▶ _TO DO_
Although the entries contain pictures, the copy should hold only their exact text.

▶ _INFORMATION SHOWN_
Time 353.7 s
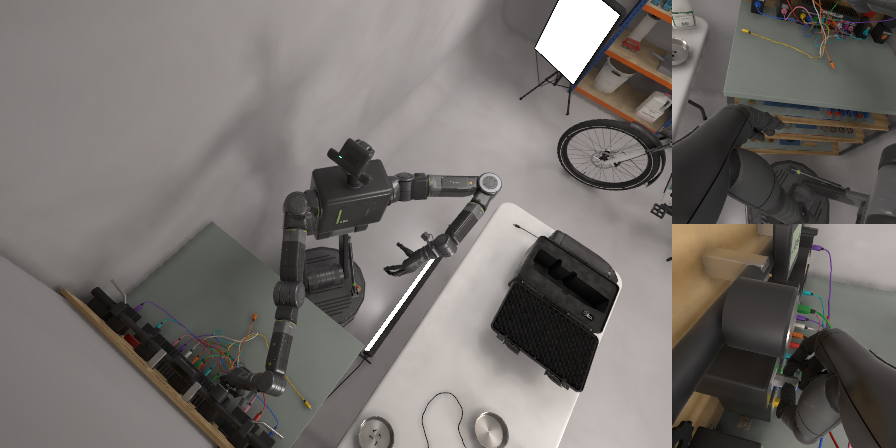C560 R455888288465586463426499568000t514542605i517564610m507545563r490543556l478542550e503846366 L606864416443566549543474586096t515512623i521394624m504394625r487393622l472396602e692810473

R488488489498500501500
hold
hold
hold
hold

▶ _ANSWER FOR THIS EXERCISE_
Time 353.7 s
C560 R455888288465586463426499568000t514542605i517564610m507545563r490543556l478542550e503846366 L606864416443566549543474586096t515512623i521394624m504394625r487393622l472396602e692810473

R488488489498500501500
hold
hold
hold
hold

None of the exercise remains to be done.